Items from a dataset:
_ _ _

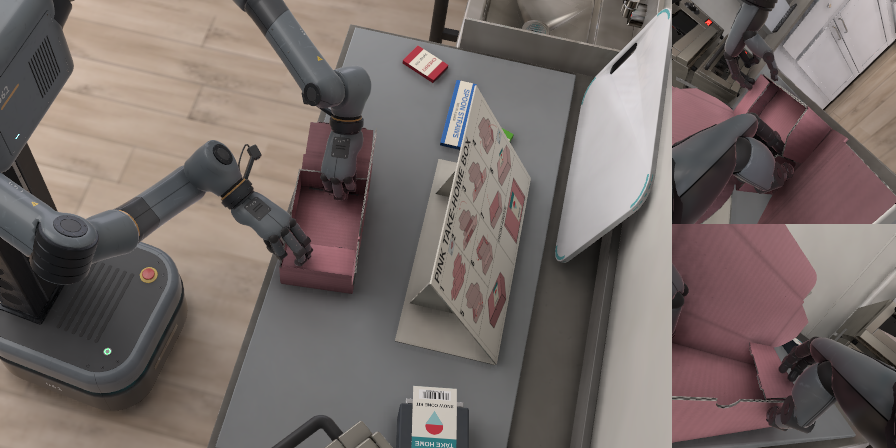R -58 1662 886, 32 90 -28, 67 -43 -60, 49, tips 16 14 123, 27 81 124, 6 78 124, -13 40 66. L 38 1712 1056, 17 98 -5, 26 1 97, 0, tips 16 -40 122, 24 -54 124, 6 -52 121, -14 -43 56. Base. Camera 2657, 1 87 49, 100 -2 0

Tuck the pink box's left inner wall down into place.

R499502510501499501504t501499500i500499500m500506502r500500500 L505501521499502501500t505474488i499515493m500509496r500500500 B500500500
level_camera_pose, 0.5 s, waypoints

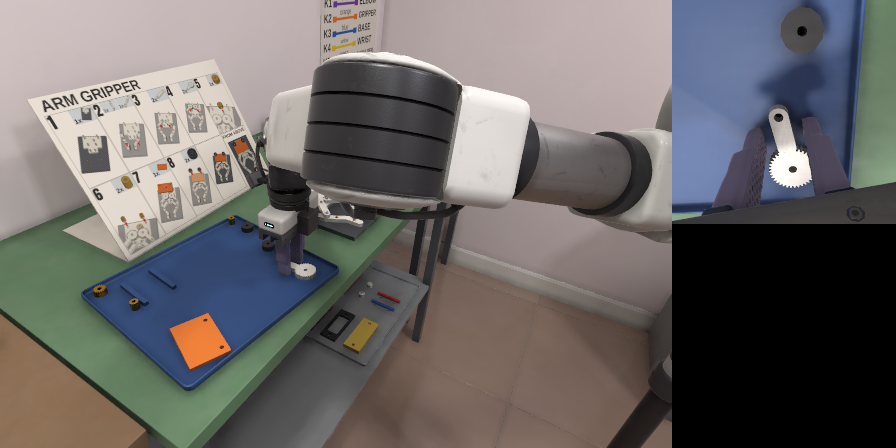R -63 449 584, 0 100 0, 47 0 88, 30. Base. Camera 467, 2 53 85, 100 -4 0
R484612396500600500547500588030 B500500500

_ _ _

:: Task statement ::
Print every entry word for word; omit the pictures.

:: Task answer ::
R -58 1662 886, 32 90 -28, 67 -43 -60, 49, tips 16 14 123, 27 81 124, 6 78 124, -13 40 66. L 38 1712 1056, 17 98 -5, 26 1 97, 0, tips 16 -40 122, 24 -54 124, 6 -52 121, -14 -43 56. Base. Camera 2657, 1 87 49, 100 -2 0

Tuck the pink box's left inner wall down into place.

R499502510501499501504t501499500i500499500m500506502r500500500 L505501521499502501500t505474488i499515493m500509496r500500500 B500500500
level_camera_pose, 0.5 s, waypoints

R -63 449 584, 0 100 0, 47 0 88, 30. Base. Camera 467, 2 53 85, 100 -4 0
R484612396500600500547500588030 B500500500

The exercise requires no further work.